Она опять хихикнула. Ума смерть не прибавляет.
Алесь поставил на край могилы кубок:
– Теперь подходи. Медленно. Без лишних движений.
Она послушалась. Жидкость в кубке манила. Даже больше, чем живая кровь.
– Пей. А я буду читать "приходную".
Скелет встал на колени, низко наклонился…
– О черт! – Ведрич вскочил, позабыв, что лучше держаться за крест. Навка кричала. Пахло паленым. Обугливались кости, схватившие серебро. Как она кричала.
– Черт, черт!! Дурак!
Мягкая земля предательски подалась под ногами, Алесь полетел головой вперед. И потерял сознание.

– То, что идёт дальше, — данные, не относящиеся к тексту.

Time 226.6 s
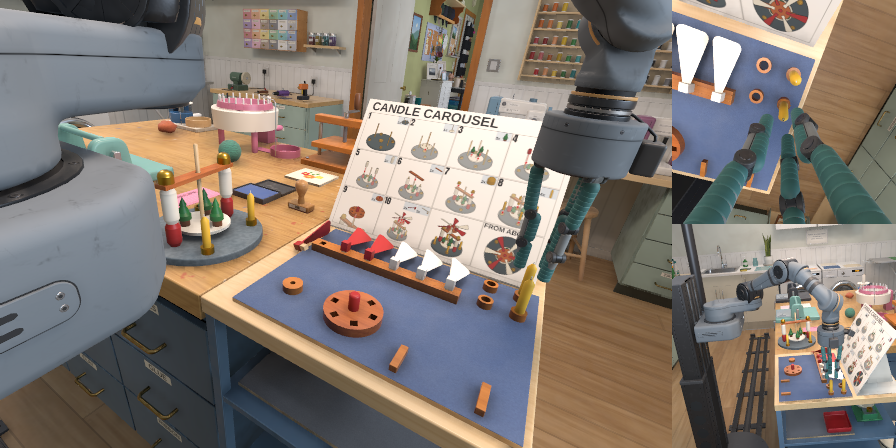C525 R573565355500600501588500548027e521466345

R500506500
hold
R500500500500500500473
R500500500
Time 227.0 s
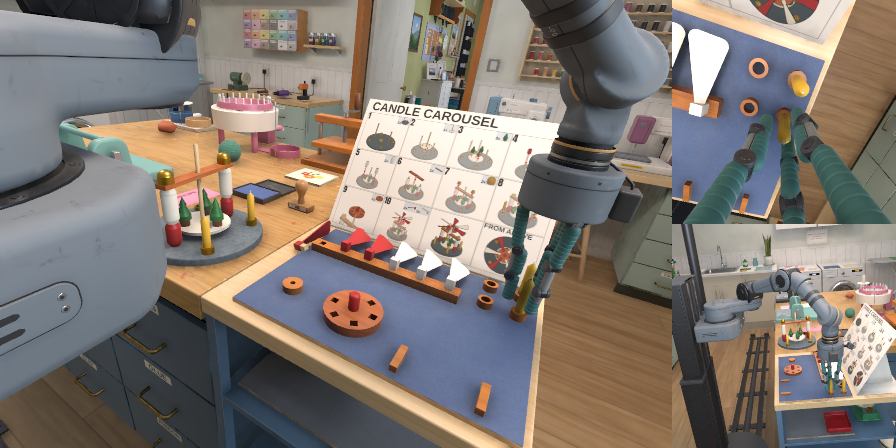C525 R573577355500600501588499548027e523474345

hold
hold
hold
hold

В темноте звучали глупое совсем хихиканье и шепот, вередили больную голову. Алесь с трудом поворотил ее – из-за полога сверкнула свечка, отразилась в низком окне, а по стеклу его, затуманенному сумерками, сыпанула шрапнель дождя. "Дурак, черт," – Ведрич застонал. Хихиканье стихло. Прошуршали шаги, запахло духами, и на лоб шмякнулась насквозь мокрая тряпка. Потекло по щекам и за шиворот. Похоже, за него взялись по всем правилам медицины.

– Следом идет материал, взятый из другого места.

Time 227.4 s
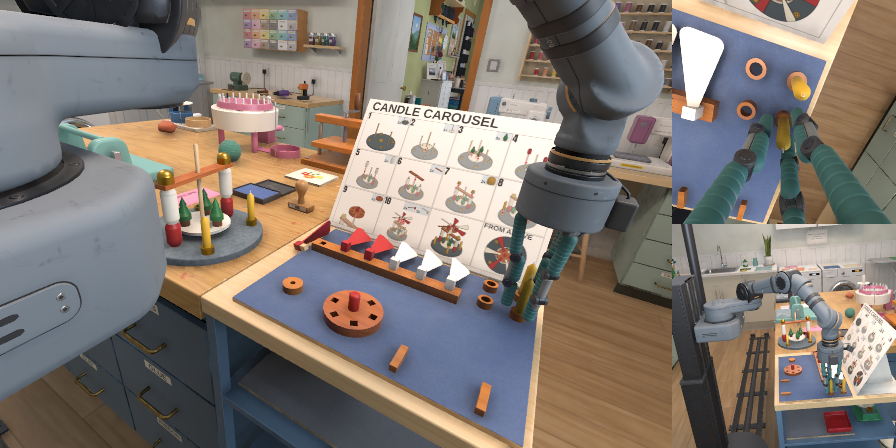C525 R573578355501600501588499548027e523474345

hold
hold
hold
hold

– Антя! – девица хихикнула. – Ты что! Он же, как мышь под веником.
Вторая, смутная Антя, росточком повыше и станом стройнее, шикнула. Метнулись две черные тощие косы.

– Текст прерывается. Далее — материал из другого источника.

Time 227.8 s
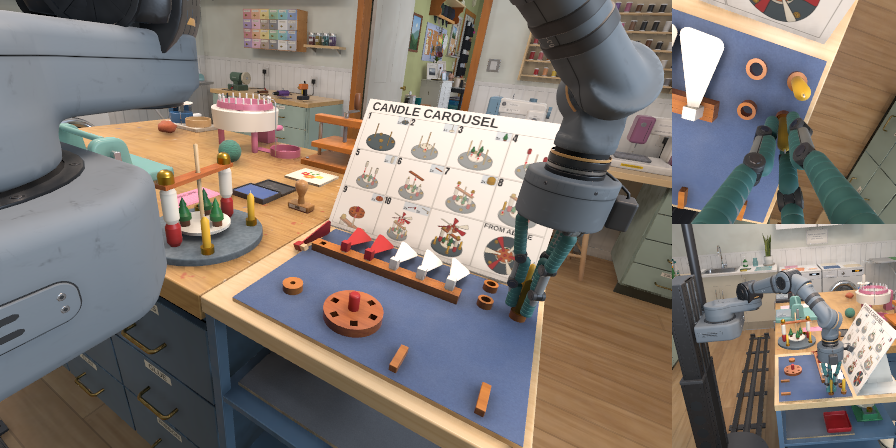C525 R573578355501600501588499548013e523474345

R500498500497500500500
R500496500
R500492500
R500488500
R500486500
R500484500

– Девочка с косой, витязь молодой… – пропело вредное создание и отскочило. Дождик достался Алесю.
– Простите, ради Бога, – девушка усердно вытирала ему лицо. Болеть резко переставало нравиться.
– Где я? – спросил Алесь банально. Ничего другого в голову не пришло. Конечно, можно было схватиться за тонкую – почему-то мыслилось, тонкую – кисть с душераздирающим стоном: – Пи-ить…
Но такое казалось еще глупее.
– Антя, ты что, язык проглотила?
– Замолчи, Юлька! Простите, паныч, она у меня глупышка.
"Глупышка" возмущенно фыркнула и, шелестя юбками, удалилась в угол зализывать обиду. Или измышлять гадость, что, судя по ее манерам, было вернее.
– Это фольварк "Воля", паныч. Лежите.
– Если вы будете сидеть рядом, – пробормотал Алесь. Как ни странно, Антя послушалась.
– Воля… – он подергал мокрый ворот. – Это же кладбище.
– Антя, – подала голос Юлька, – я тебе говорила, не дело его в дом брать.
– Стихни. Поторопи Бирутку с обедом.
– Скорее, с ужином! – фыркнула Юлька и злонамеренно хлопнула дверью.
– Совсем от рук отбилась, – вздохнула Антя скорбно. Накинула на голову темный, старушечий, платок. Ведрич подавил желание содрать его к чертовой матери. Поежился – ощутимо дуло от окна. Девушка заметила его движение, встала, задернула шторы. Каждое движение ее было естественным и грациозным, и Алесь понял, что любуется ею.
– Вас нашел… один человек нашел. И принес сюда.
Слова выговорились неохотно. А Ведрич понял, что ненавидит этого человека. Заранее. Безо всяких оснований. Хотя бы потому, что тот встретился с Антей раньше его самого.
– Я…
Антося перехватила его руку, уложила на одеяло:
– Я знаю. Вы бредили.
Щека его дернулась.
– Нет, я не слушала! Ну поверьте, пожалуйста, – голос девушки задрожал. – Только имя. А я – Антонида Легнич. И Юлька моя сестра, мы вдвоем живем. И кухарка.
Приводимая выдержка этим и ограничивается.